Овидий, смотри! Девушка, словно Диана красива, гибка и изящна, черные очи горят так призывно и влажно, волосы черной волной всю окутали спину, в губы так впиться ты хочешь, как будто сгораешь от жажды. И почему красота в домотканой грубой рубахе, и почему же, Овидий, веревка на шею надета? И почему же суровые воины мать не пускают, которая воет и бьется? А потому, что сжигать ее будут, Овидий. Живую. И не зарежут, как резали жертву в Афинах. Все потому, что жрецы нового Бога, видят колдунью в каждой красивой девчонке. Им-то нельзя насладиться девичьим телом – таков их закон. Так и другим, что бы неповадно, несладко жилося. Вот, посмотри, возвели на костер, привязали. Вот уж дымок побежал. Повезет, коль она задохнется. Нет… не случилось, ветер сдувает весь дым. Ужас в девчачьих глазах. Вот и огонь до ножек добрался. Кричит, что есть мочи. Пламя все выше, в слабое девичье тело веревки впилися, вопль несмолкаем, безумье в глазах, волосы затрещали, быстро теперь к голове доберется огонь. Что ж, ты, Овидий, смотри, что же ты отвернулся? Иль не желаешь ты видеть, как тело горит человечье, болью исходят огромные черные очи, девчонка жива, а уже обуглились ноги… Ладно. Еще есть штука одна у кино. Выключить можно. Или кусок промотать. Да! Ты не понял, я знаю! Ну, догадайся, не все же тебе объяснять! Мы же читая творения древних поэтов, как-то себе объясняем, рисуем, того, что не знаем. Вот, попытайся и ты.  …Ладно, не буду включать, расскажу на словах. Кстати, огонь тогда пожирал не только колдуний, люди ученые тоже горели за то, что учения их мешали жрецам нового Бога. Вещи горели старинные, роскошь горела, книги, картины бывало, и, кстати, твои поэмы, Овидий, были запрещены. Все это было внизу. А на верху, писались картины и фрески, сочинялись трактаты, поэмы и буллы, строились храмы, дворцы, украшали их статуи и барельефы.  И человечество позже, ориентируясь только на эту верхушку (которая, впрочем, истории ход отразила. Может быть…), только на эту несчастную долю процента счастливых творцов, восхищаясь, назвала время то «Возрождение». Так вот, Овидий, и ты, был наверху, среди роскоши Рима, изнежен, прославлен. Сейчас ты забыт. Ты изгнанник. Ты слился с толпою. Метаморфозы, Овидий, метаморфозы.

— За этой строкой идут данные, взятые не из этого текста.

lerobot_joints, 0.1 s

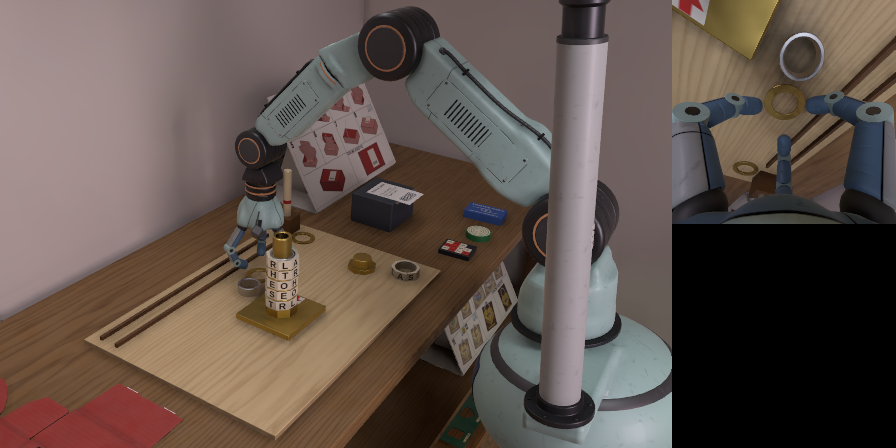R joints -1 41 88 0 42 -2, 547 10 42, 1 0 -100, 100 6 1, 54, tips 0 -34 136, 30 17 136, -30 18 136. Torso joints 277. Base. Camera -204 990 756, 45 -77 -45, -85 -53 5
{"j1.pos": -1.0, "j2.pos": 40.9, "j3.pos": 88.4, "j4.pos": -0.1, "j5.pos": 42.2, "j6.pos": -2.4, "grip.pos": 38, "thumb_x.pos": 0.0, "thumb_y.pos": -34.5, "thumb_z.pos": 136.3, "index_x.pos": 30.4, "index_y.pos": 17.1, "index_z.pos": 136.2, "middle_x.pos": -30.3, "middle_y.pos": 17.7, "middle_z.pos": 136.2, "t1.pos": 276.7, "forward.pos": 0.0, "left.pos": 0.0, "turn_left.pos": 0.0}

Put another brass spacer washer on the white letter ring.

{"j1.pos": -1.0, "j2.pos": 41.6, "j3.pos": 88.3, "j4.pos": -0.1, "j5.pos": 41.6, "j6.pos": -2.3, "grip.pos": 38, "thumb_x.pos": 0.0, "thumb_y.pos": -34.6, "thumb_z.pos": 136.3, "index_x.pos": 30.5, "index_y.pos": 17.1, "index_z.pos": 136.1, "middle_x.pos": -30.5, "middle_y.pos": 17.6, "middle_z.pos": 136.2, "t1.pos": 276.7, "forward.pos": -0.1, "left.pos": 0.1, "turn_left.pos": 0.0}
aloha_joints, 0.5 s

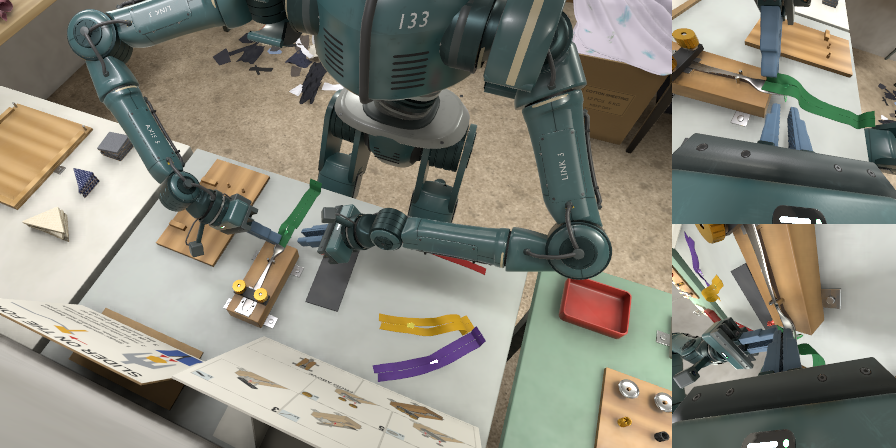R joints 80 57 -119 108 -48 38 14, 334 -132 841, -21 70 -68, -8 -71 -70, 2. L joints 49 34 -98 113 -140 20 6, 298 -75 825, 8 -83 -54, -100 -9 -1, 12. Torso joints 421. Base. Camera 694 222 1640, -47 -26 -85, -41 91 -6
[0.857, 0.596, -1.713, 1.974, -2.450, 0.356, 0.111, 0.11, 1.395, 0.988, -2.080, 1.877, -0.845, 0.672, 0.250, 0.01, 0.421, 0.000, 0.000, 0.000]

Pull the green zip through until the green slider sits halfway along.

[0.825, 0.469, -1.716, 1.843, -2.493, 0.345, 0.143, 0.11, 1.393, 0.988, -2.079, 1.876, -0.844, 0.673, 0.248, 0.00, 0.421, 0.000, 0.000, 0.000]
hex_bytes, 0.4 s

Сброда немало всякого в Томах: фракийцы и греки, даки, сарматы и скифы и прочая нечисть. Но не найти днем с огнем благороднейших римлян, редко посланцы из Рима сюда прибывают, нету у них для Овидия вести, и он им не нужен. Жалобных песен не надобно им, пусть они и прекрасны. А прибывают они, в основном, на разведку. Дакию Рим завоюет, мечтает Овидий. Гордость гражданская слезы из глаз выжимает. Сердце теснит и готова вылиться в строки. Пусть и ссыльный, а все ж гражданин великого Рима. Ширятся пусть земли его и слава и сила! Так справедливо, чтоб сильный и мудрый держал под пятою мелких и слабых, неразвитых и неразумных. Крови немало прольется, конечно, местные все племена воспротивятся завоеванию. Но когда же наступит победа, всех подчинит император, установит здесь мудрый порядок. Рим! Ах! И снова душой устремляется к счастью, к прошлому, к роскоши, к неге, к шумным собратьям, что так его обожали…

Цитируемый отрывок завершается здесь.